Statistics show that the average American only has around $1,000 saved. This means that if any emergency happens, not much is available to deal with it. Personal loans are thus often considered to cover many different expenses.
As personal loan rates are usually lower than what you see with credit cards, temptation is very high. You can use title loans in Arlington to buy absolutely anything you want but you should only stick to actually need. After all, we are talking about a loan that does have interest rates. With all this in mind, here is when you should seriously consider using personal loans.
When Are Personal Loans Justified?
Since you can spend cash however you see fit, you will surely be faced with temptation. However, examples of really good personal loans use include:
- Consolidating Loans – This is a great example of when you should consider a personal loan. Whenever you can completely pay off some debt and reduce the interest rates you pay, it is a good expense that completely justified taking out a personal loan.
- Emergency Expenses – Most people do not have a large emergency fund so if an emergency appears, the personal loan can minimize financial gaps while having to pay a low interest rate when compared with other options, like payday loans.
- Home Improvements – Not all home improvements warrant taking out a personal loan. You want to consider the option when you add value to the property. It is much better than using credit cards. Then, another mortgage can be gained at better rates, deducting interest as the home is utilized as collateral.
When Are Personal Loans Not Justified?
While a personal loan will help you to avoid many financial problems, using them for a wrong reason can do the exact opposite. Always try to avoid taking out personal loans in situations like the following:
- Spending Beyond Means – Since rates are low, people are tempted to use personal loans for splurging. For instance, it is common go see such loans used to make the wedding larger. Such a situation is not a smart investment as it would create unnecessary extra debt. Similarly, if you want to go on a vacation, it is much better to save money than to use personal loans.
- Car Loans – If you take a personal loan and use it to refinance your car, the interest you pay is normally higher on the long run, even if the math does seem great at first glance. Car specific title loans are always going to have lower interest rates since you use a vehicle as collateral.
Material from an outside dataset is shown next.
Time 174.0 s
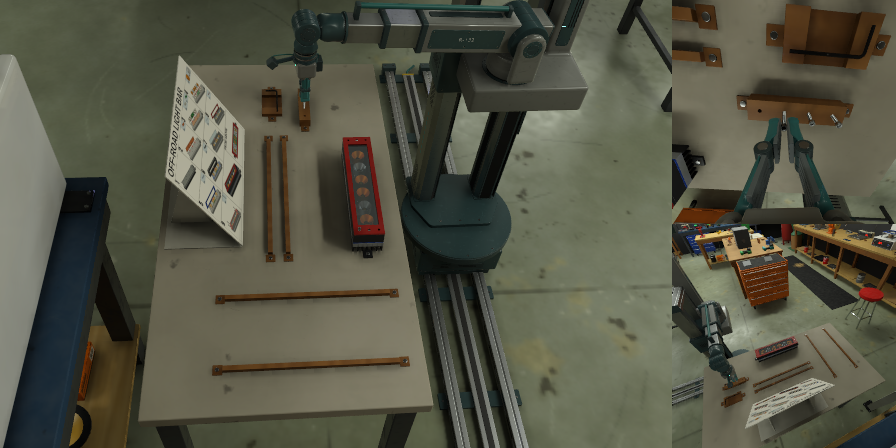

- Medical Expenses – You can end up having to deal with such expenses without even realizing it, thus not being able to pay bills. Before the personal loan is agreed to with the purpose of covering medical bills, talk with medical providers. Many will agree to payment plans that have much lower interest rates. Repayment terms are also almost always better.
Always use personal loans just when you are sure that the choice is a really good one. Remember that interest rates can still be high for you, even if lower than with other loan options.